Education however, was Bessey’s passion. He was “…one of the greatest teachers this country has ever had. There may be other botanists as famous as Dr. Bessey, but there is no botanist who has had the influence as a teacher that he has had.” [1] In 1915 Dean of the University of Nebraska’s Agricultural College, and future Chancellor Edgar Albert Burnett remarked upon Bessey’s passing: “The Doctor’s influence for these thirty odd years has been so great that no man can fill his place.” [2] University of Nebraska Paleontologist Erwin Hinckley Barbour remarked: “He has been working himself to death giving nine lectures a week to the three divisions of one class where three would have done.” [3]

Bessey’s first student, and eminent lawyer Roscoe Pound, also thought quite highly of his former mentor, reflecting.

When I think how he has maintained his office in
holes and corners, systematically giving up the best quarters to
what he has always thought of as the paramount interest, namely,
his students; how he has given up opportunity to do the work of
research and write books in order that his pupils might get the credit
of what was really his work…[he was a] noble and faithful public servant.

[4]

Following Bessey’s death, Pound recorded: “The loss to Nebraska is indeed irreparable and it is hard for me to think of putting my head inside the door of Nebraska Hall again with Dr. Bessey gone.” [5] Another student, Patrick Joseph O’Gara, spoke similarly of Charles Bessey: “No one can feel more deeply the loss of Dr. Bessey from the scientific world than I.” [6]

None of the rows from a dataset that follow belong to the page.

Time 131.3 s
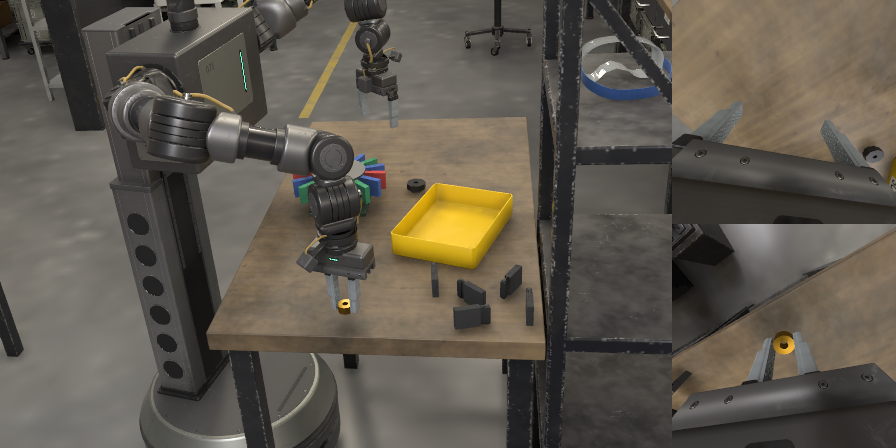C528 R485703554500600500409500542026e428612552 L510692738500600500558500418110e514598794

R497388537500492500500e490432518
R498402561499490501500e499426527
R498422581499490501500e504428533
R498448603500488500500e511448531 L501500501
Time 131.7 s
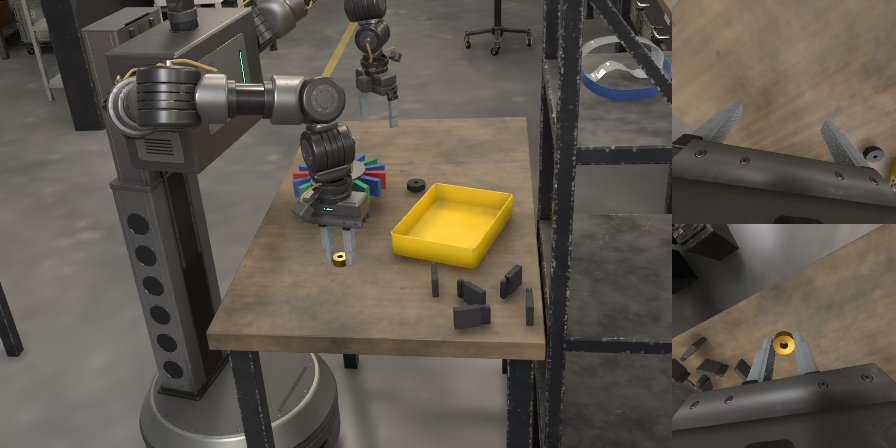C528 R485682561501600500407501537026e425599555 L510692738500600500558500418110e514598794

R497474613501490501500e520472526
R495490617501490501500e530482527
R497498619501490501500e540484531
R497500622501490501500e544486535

From an obscure birth in a small Ohio farm community to world renown and acclaim for scientific achievement, Charles Edwin Bessey, over the span of his life, has become one of Nebraska’s great scientists.

References

Dean, Herbert J. Webber, letter to Raymond John Pool, Mar. 16, 1915, RJPP, B1F1, ASCUNL. [back]

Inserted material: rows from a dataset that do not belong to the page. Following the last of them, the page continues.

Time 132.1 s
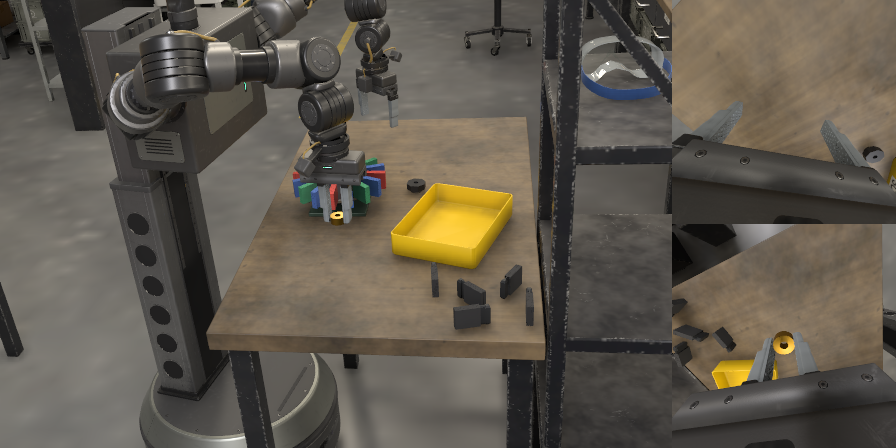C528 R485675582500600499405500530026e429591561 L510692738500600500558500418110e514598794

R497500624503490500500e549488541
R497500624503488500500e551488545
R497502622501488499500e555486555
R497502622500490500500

Edgar Albert Burnett, letter to S.C. Bassett, Mar. 1, 1915, EABP, Letterpress Book, B14F1, ASCUNL. [back]

Erwin Hinckley Barbour, letter to Nathan Roscoe Pound, Frederic Edward and Edith Gertrude Schwartz Clements, ca., Feb. 1915, EHBP, Archives UNSM, F: O’Gara, Patrick Joseph. [back]

Nathan Roscoe Pound, letter to Erwin Hinckley Barbour, Feb. 13, 1915, Erwin H. Barbour, Papers, University of Nebraska State Museum, Folder: O’Gara, Patrick Joseph. [back]

Nathan Roscoe Pound, letter to Erwin Hinckley Barbour, Mar. 3, 1915, EHBP, Archives UNSM, Folder: O’Gara, Patrick Joseph. [back]

Patrick Joseph O’Gara, letter to Erwin Hinckley Barbour, Feb. 15, 1915, EHBP, Archives UNSM, Folder: O’Gara, Patrick Joseph. [back]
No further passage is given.